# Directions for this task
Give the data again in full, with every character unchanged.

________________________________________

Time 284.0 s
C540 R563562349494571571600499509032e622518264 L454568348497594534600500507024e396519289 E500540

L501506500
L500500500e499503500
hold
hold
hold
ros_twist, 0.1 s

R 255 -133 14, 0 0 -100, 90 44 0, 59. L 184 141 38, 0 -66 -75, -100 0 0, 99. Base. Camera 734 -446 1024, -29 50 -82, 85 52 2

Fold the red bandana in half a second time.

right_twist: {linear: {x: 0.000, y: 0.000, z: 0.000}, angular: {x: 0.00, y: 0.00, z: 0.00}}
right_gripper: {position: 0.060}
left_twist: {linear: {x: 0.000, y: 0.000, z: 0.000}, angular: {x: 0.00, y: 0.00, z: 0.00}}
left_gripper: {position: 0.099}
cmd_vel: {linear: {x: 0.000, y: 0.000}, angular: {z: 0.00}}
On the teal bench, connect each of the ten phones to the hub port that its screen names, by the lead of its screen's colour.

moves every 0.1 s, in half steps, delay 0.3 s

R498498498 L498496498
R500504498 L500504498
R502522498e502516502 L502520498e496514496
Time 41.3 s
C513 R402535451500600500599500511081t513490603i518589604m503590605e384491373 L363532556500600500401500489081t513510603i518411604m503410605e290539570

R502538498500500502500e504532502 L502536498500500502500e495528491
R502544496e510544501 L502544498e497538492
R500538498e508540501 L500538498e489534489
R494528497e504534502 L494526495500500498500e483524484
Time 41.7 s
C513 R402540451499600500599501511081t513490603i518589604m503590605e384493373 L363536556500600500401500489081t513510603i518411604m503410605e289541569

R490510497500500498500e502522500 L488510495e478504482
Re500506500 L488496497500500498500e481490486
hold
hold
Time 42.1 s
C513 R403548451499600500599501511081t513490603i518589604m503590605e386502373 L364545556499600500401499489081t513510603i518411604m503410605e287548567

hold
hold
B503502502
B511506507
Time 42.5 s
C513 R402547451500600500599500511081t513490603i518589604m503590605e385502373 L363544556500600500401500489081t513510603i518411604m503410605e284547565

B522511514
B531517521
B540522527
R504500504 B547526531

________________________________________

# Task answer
Time 284.0 s
C540 R563562349494571571600499509032e622518264 L454568348497594534600500507024e396519289 E500540

L501506500
L500500500e499503500
hold
hold
hold
ros_twist, 0.1 s

R 255 -133 14, 0 0 -100, 90 44 0, 59. L 184 141 38, 0 -66 -75, -100 0 0, 99. Base. Camera 734 -446 1024, -29 50 -82, 85 52 2

Fold the red bandana in half a second time.

right_twist: {linear: {x: 0.000, y: 0.000, z: 0.000}, angular: {x: 0.00, y: 0.00, z: 0.00}}
right_gripper: {position: 0.060}
left_twist: {linear: {x: 0.000, y: 0.000, z: 0.000}, angular: {x: 0.00, y: 0.00, z: 0.00}}
left_gripper: {position: 0.099}
cmd_vel: {linear: {x: 0.000, y: 0.000}, angular: {z: 0.00}}
On the teal bench, connect each of the ten phones to the hub port that its screen names, by the lead of its screen's colour.

moves every 0.1 s, in half steps, delay 0.3 s

R498498498 L498496498
R500504498 L500504498
R502522498e502516502 L502520498e496514496
Time 41.3 s
C513 R402535451500600500599500511081t513490603i518589604m503590605e384491373 L363532556500600500401500489081t513510603i518411604m503410605e290539570

R502538498500500502500e504532502 L502536498500500502500e495528491
R502544496e510544501 L502544498e497538492
R500538498e508540501 L500538498e489534489
R494528497e504534502 L494526495500500498500e483524484
Time 41.7 s
C513 R402540451499600500599501511081t513490603i518589604m503590605e384493373 L363536556500600500401500489081t513510603i518411604m503410605e289541569

R490510497500500498500e502522500 L488510495e478504482
Re500506500 L488496497500500498500e481490486
hold
hold
Time 42.1 s
C513 R403548451499600500599501511081t513490603i518589604m503590605e386502373 L364545556499600500401499489081t513510603i518411604m503410605e287548567

hold
hold
B503502502
B511506507
Time 42.5 s
C513 R402547451500600500599500511081t513490603i518589604m503590605e385502373 L363544556500600500401500489081t513510603i518411604m503410605e284547565

B522511514
B531517521
B540522527
R504500504 B547526531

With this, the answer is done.